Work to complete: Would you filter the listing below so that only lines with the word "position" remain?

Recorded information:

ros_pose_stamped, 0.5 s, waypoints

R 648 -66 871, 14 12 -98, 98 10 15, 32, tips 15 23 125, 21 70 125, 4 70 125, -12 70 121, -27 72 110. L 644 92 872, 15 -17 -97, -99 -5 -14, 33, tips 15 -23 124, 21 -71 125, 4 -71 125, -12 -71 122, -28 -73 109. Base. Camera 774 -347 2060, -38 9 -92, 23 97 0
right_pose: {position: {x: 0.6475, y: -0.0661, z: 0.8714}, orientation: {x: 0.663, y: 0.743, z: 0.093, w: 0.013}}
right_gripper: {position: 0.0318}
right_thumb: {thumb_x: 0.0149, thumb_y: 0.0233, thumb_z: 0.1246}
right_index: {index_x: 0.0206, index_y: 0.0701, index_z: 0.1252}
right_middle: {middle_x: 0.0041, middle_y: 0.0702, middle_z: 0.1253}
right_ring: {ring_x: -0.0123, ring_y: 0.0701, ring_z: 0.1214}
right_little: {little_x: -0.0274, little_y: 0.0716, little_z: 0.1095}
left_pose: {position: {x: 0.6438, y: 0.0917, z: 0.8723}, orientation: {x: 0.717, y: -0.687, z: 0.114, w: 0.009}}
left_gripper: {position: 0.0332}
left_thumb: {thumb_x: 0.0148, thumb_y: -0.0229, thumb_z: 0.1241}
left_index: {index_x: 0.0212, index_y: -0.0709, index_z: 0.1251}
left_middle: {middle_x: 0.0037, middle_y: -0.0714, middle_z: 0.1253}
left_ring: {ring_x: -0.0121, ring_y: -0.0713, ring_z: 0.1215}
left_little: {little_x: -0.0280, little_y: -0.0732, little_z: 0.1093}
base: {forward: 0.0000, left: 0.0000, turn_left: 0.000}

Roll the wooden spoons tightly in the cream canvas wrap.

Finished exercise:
right_pose: {position: {x: 0.6475, y: -0.0661, z: 0.8714}, orientation: {x: 0.663, y: 0.743, z: 0.093, w: 0.013}}
right_gripper: {position: 0.0318}
left_pose: {position: {x: 0.6438, y: 0.0917, z: 0.8723}, orientation: {x: 0.717, y: -0.687, z: 0.114, w: 0.009}}
left_gripper: {position: 0.0332}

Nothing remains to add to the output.